Multi-layer detection with synchronous and asynchronous components:

  1. Known bot UAsisKnownBot() in lib/bot-score.ts drops matching requests immediately (Googlebot, GPTBot, HeadlessChrome, Amzn-SearchBot, etc.)
  2. Two-tier bot IP map — ephemeral in-memory maps in lib/bot-score.ts. Suspected (+20, 30-min TTL): fed by headless UA leaks in the root middleware — low penalty to avoid false positives on shared NAT/VPN IPs. Confirmed (+50, 1h TTL): fed by correlator-verified clusters — high penalty backed by statistical evidence.
  3. Threat intelligence feedslib/threat-feeds.ts fetches four community feeds every 6 hours: monperrus/crawler-user-agents (600+ regex patterns, +30), ai-robots-txt/robots.json (130+ AI bot names, +40), AWS ip-ranges.json + GCP cloud.json (IPv4 + IPv6 datacenter CIDRs merged for O(log n) lookup, +15). Matchers are synchronous; only the refresh is async.
  4. Bot correlatorlib/bot-correlator.ts runs a background sweep every 2 minutes. Each beacon request records an ephemeral "print" (IP hash, visitor ID, fingerprint: OS/browser/version/screen/country/Accept-Language). The sweep clusters identical fingerprints across distinct IPs on the same site. Clusters ≥ 6 IPs (≥ 4 if any is confirmed bot) get retroactive bot_score updates in the DB (+30 normal, +50 for large/tainted clusters), wrapped in a transaction for atomicity across visitor_views and semantic_events. Confirmed IPs are fed back into the confirmed bot IP map for immediate scoring.
  5. PoW challengeslib/tracker.ts generates /ea.js with an embedded WASM blob (rotates every 6 hours) and per-minute PoW challenges. Missing, invalid, or replayed tokens add penalty points. The nonce cache keys on tok:sid:siteId to prevent cross-site token replay on multi-tenant instances.
  6. Heuristic scoringlib/bot-score.ts scores every request using timing, geo, headers, burst detection, screen dimensions, Cloudflare signals. Scores ≥ 50 are excluded from rollups.
  7. No-event bounce detection — during each correlator sweep, visitor_views records aged 5–30 minutes with zero matching semantic_events receive +15 penalty. Real users trigger scroll, click, hover, or web vital events within seconds; bots that hit-and-leave do not.

API Validation

API endpoints use validateSiteIdStrict() which returns null for invalid site IDs (tracking endpoints use the lenient validateSiteId() that falls back to "default"). Campaign creation validates site_id with validateSiteId() and strips control characters from both name and utm_campaign. Experiments enforce a state machine: draft → active → paused/completed, paused → active, completed → archived. Status transitions are atomic (AND status = ? in the UPDATE) to prevent TOCTOU races; concurrent transitions return 409 Conflict. Variant weights must be finite positive numbers. Error responses follow { error: "code", message: "text" } format.

Single-Process Constraint

All state (sessions, rate limiter, burst maps, UTM cache, buffered writers, bot IP map, correlator prints, threat feed data) is in-memory. Must run with a single Deno worker — do not use --parallel flag with deno serve.

Import Alias

@/ maps to the echelon-analytics/ root (configured in deno.json).

MCP Server

A read-only MCP server (mcp-server.ts) exposes analytics data to AI agents via stdio transport. It calls the Echelon REST API over HTTP — works with any instance (local, remote, Docker, cloud). Requires ECHELON_URL env var; uses ECHELON_SECRET as Bearer token for authenticated instances.
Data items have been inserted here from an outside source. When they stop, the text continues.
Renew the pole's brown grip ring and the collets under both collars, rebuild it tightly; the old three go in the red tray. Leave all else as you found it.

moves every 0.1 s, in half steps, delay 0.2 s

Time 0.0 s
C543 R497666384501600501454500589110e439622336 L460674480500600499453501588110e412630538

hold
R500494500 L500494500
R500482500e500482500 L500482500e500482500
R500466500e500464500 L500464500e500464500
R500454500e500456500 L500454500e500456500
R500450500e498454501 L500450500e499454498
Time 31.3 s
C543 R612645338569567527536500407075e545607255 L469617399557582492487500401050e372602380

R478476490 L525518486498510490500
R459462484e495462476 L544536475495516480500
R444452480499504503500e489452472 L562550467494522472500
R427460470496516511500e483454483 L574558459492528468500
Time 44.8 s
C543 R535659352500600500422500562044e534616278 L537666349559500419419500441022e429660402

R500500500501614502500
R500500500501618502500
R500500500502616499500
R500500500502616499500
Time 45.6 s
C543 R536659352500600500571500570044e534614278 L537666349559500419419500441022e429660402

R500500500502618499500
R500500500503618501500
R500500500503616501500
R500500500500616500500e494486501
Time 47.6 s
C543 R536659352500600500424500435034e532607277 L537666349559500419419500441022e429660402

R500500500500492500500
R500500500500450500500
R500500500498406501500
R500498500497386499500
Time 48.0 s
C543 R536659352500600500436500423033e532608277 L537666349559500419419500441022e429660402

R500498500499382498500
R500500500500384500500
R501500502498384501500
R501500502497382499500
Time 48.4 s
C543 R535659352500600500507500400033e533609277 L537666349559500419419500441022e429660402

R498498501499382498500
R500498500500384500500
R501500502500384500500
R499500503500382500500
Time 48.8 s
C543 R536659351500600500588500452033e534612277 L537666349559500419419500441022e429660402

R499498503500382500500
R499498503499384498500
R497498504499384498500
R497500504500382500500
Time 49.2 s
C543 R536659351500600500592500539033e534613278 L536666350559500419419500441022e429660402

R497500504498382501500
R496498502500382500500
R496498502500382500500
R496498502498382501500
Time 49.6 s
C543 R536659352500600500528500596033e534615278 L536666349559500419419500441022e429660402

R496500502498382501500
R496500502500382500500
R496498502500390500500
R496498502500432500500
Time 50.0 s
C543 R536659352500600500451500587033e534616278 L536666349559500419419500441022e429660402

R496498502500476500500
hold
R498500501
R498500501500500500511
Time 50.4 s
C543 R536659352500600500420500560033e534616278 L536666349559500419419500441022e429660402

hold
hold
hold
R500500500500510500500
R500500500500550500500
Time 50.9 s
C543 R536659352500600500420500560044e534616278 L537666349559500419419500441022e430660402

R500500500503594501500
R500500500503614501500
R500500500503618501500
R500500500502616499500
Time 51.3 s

ECHELON_URL=https://ea.islets.app deno task mcp

Tools (9 total, all read-only): analytics_overview, analytics_realtime, analytics_campaigns, analytics_campaign_detail, analytics_experiments, analytics_dashboard, analytics_campaign_events, list_campaigns, list_experiments. Auto-discovered by Claude Code via .claude/settings.json.